The landcruiser grunted into motion once more, and sensibly so. No point to staying still an instant longer than needed; the Tosevites didn’t need more than a moment to work the most appalling mischief. As the armored fighting vehicle built up speed, Ussmak began to rattle around literally as well as in the bitter corners of his mind.
Here, though, he was not in the middle of a void. The driver’s compartment barely had room to hold an extra male. Worse, everything from foam spray nozzle to the bracket that held the driver’s personal weapon on the wall was hard and had sharp edges. He’d never noticed that while he was in the driver’s chair. The chair, of course, had padding and safety belts to hold him where he belonged. Now he was just jetsam, tossed in here at random.

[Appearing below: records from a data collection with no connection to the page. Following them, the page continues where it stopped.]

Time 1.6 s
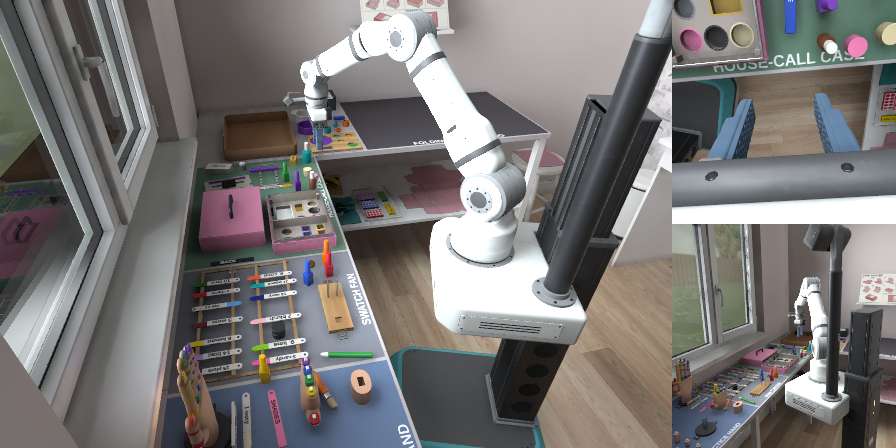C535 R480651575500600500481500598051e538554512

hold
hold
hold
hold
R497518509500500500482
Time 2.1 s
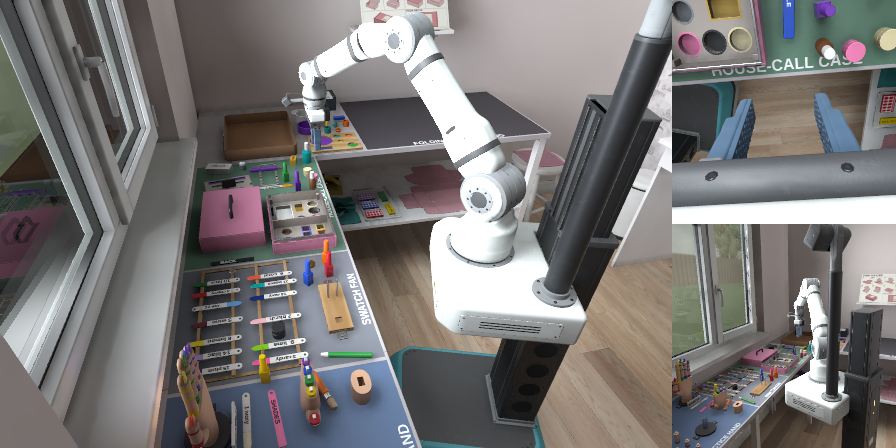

“Too bad about your other crewmale,” the other driver said as he shoved the landcruiser up into the next higher gear. “How did your machine get hit?”
So Ussmak had to tell him about the Tosevite animal with the mine on its back, and how a moment’s kindness had cost so much. He felt half-strangled as he spoke; he couldn’t begin to say what he thought about either Krentel or Telerep, not even to a male who was a squadronmate. He hissed helplessly. That void around him again…
The driver hissed, too. “
“Yes,” Ussmak said, and fell silent again. Rattle, rattle, rattle…
A little later, the driver of the other landcruiser made a sharp, disgusted noise. “They’re gone,” he said.
Recalled to himself, Ussmak asked, “Who’s gone?” He had no vision slits, not in his present awkward perch, and no way of seeing outside.
“The Big Uglies. All that’s here is a couple of wrecked launcher boxes for their stinking rockets. Not, even any dead ones lying around. They must have touched them off at long range, then run away.” The driver clicked off the intercom switch that connected him to the turret before he added one quiet sentence more: “This whole trip back here was for nothing.”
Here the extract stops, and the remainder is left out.